The last time I saw Dawn was about six years ago. She was driving through Houston as part of a road trip. We met up at a beer garden. She was with her husband. We talked amiably about life, her trip, a recent trip I had taken. I found myself looking at my watch, eager to get back to my Sunday. She had changed. I had changed. I am still in love with the concept of Dawn but that’s probably because I miss what it felt like to be a love-struck teenager with the whole world ahead of him and the promise of second chances in the horizon. I miss the freedom of teenage pity. Adult pity is an entirely different monster, one that’s a lot harder to self-weaponize.
I’m old enough to know life doesn’t give you second chances. Time travel isn’t real and the mistakes you make in life never leave. They stay on your soul, weighing you down. Sometimes the ghosts of mistakes fall away, forgotten and replaced by newer, fresher mistakes. There are other mistakes you will never shake. I try and not let my mistakes define my life. I try and not let the darkness overtake me. I have learned to deal with my depression in healthier ways and I like to think I’m not as crazy as I used to be.

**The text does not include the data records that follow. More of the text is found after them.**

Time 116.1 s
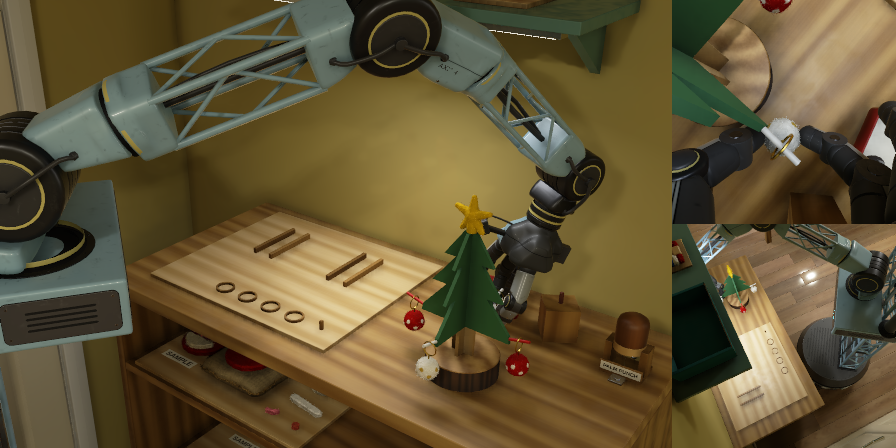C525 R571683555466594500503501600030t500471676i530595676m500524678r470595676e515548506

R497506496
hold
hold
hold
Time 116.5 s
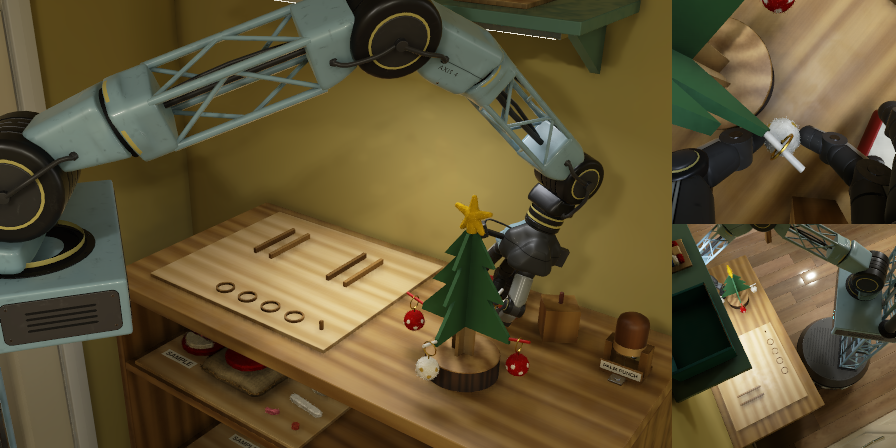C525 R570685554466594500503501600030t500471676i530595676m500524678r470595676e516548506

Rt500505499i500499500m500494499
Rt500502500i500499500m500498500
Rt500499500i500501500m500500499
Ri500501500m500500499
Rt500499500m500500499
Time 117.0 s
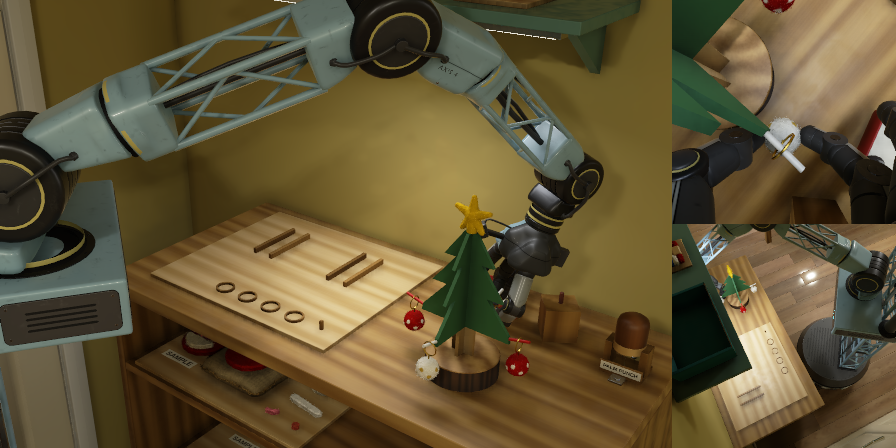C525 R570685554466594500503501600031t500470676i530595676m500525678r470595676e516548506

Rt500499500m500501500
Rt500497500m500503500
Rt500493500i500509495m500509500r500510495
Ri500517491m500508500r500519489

I’ve thought about calling Dawn or messaging her on Facebook to ask if she still has the tape. Maybe she could find a cassette player and play me the song. I don’t ask, though. She has probably long thrown away the tape and confirming this fear would hurt me in ways I haven’t been hurt in a long time and I’m afraid that would leave me in a position to let the darkness back into my life.
I can’t help but feel giving Dawn that mix tape was a mistake. I will never remember the song in question - it’s forever lost, just like my teenage youth is forever gone. I can’t get back the years I spent pining over Dawn and I can’t fill the hole in my memory regarding the mix tape my sister made for me. I can’t go back in time and I can’t fix my mistakes. But there will be more songs that I will eventually forget in life. Life is a series of forgotten songs and the best we can do is keep discovering new ones to replace the ones that we can only remember the concept of.